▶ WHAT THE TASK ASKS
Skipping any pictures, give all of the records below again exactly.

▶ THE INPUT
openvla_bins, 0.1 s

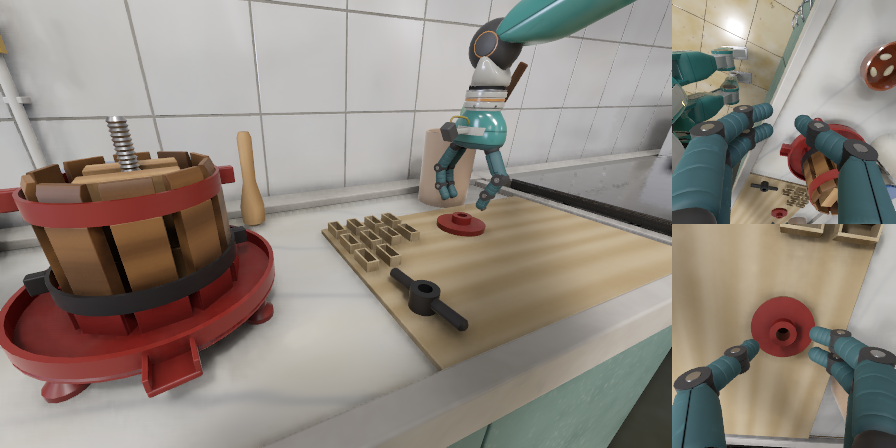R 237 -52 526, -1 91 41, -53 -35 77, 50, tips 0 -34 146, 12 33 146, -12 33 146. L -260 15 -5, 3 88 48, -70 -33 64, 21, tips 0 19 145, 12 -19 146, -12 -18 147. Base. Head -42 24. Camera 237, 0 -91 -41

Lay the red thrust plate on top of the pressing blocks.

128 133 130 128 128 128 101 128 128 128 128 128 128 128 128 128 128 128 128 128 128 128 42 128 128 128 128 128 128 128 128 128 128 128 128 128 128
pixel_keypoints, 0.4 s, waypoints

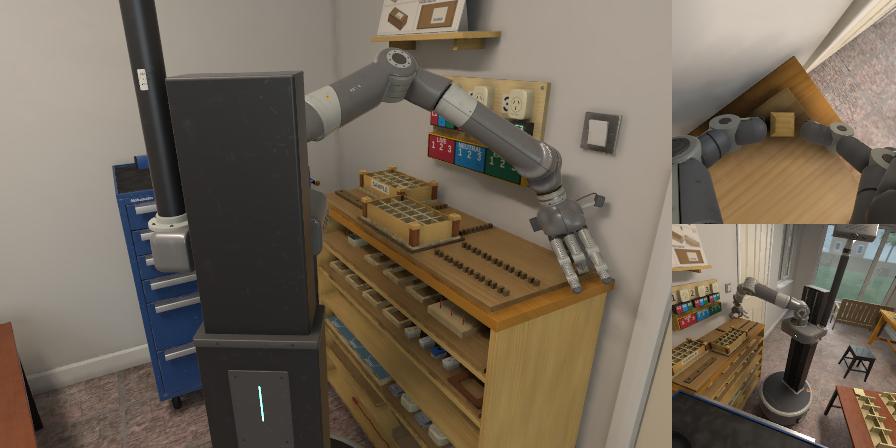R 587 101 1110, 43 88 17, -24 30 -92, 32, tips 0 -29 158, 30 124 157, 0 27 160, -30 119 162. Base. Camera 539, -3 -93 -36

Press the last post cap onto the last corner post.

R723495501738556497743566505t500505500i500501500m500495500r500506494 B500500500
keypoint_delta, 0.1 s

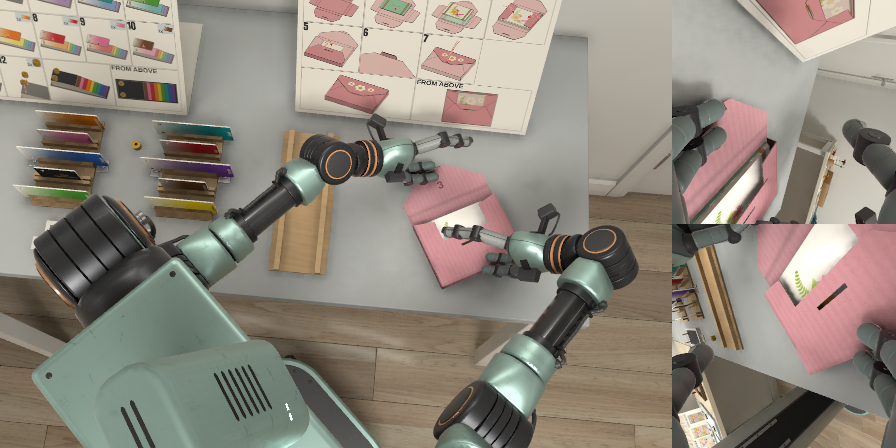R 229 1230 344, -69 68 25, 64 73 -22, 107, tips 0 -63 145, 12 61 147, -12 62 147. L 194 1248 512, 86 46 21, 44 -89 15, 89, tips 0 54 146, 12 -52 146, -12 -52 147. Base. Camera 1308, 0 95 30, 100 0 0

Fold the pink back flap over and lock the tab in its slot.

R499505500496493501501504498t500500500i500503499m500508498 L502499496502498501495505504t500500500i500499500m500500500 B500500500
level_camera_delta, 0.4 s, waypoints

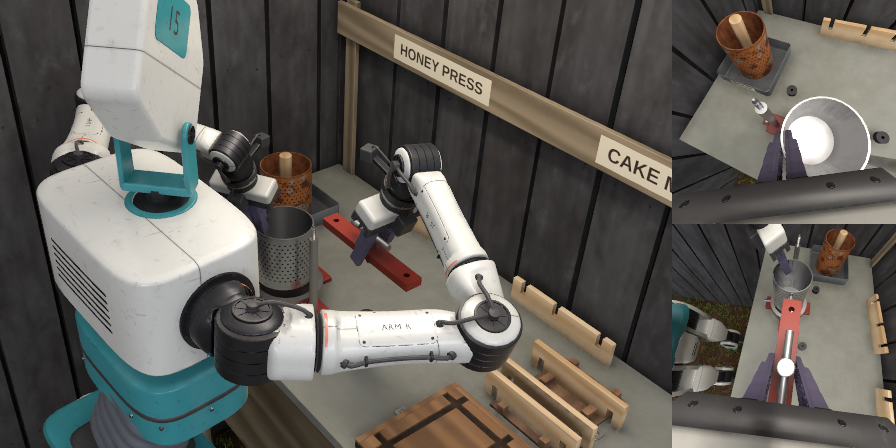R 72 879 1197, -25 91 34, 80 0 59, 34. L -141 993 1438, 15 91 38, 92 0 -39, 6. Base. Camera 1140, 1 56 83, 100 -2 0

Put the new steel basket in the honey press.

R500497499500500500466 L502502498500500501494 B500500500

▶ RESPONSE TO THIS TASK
openvla_bins, 0.1 s

R 237 -52 526, -1 91 41, -53 -35 77, 50, tips 0 -34 146, 12 33 146, -12 33 146. L -260 15 -5, 3 88 48, -70 -33 64, 21, tips 0 19 145, 12 -19 146, -12 -18 147. Base. Head -42 24. Camera 237, 0 -91 -41

Lay the red thrust plate on top of the pressing blocks.

128 133 130 128 128 128 101 128 128 128 128 128 128 128 128 128 128 128 128 128 128 128 42 128 128 128 128 128 128 128 128 128 128 128 128 128 128
pixel_keypoints, 0.4 s, waypoints

R 587 101 1110, 43 88 17, -24 30 -92, 32, tips 0 -29 158, 30 124 157, 0 27 160, -30 119 162. Base. Camera 539, -3 -93 -36

Press the last post cap onto the last corner post.

R723495501738556497743566505t500505500i500501500m500495500r500506494 B500500500
keypoint_delta, 0.1 s

R 229 1230 344, -69 68 25, 64 73 -22, 107, tips 0 -63 145, 12 61 147, -12 62 147. L 194 1248 512, 86 46 21, 44 -89 15, 89, tips 0 54 146, 12 -52 146, -12 -52 147. Base. Camera 1308, 0 95 30, 100 0 0

Fold the pink back flap over and lock the tab in its slot.

R499505500496493501501504498t500500500i500503499m500508498 L502499496502498501495505504t500500500i500499500m500500500 B500500500
level_camera_delta, 0.4 s, waypoints

R 72 879 1197, -25 91 34, 80 0 59, 34. L -141 993 1438, 15 91 38, 92 0 -39, 6. Base. Camera 1140, 1 56 83, 100 -2 0

Put the new steel basket in the honey press.

R500497499500500500466 L502502498500500501494 B500500500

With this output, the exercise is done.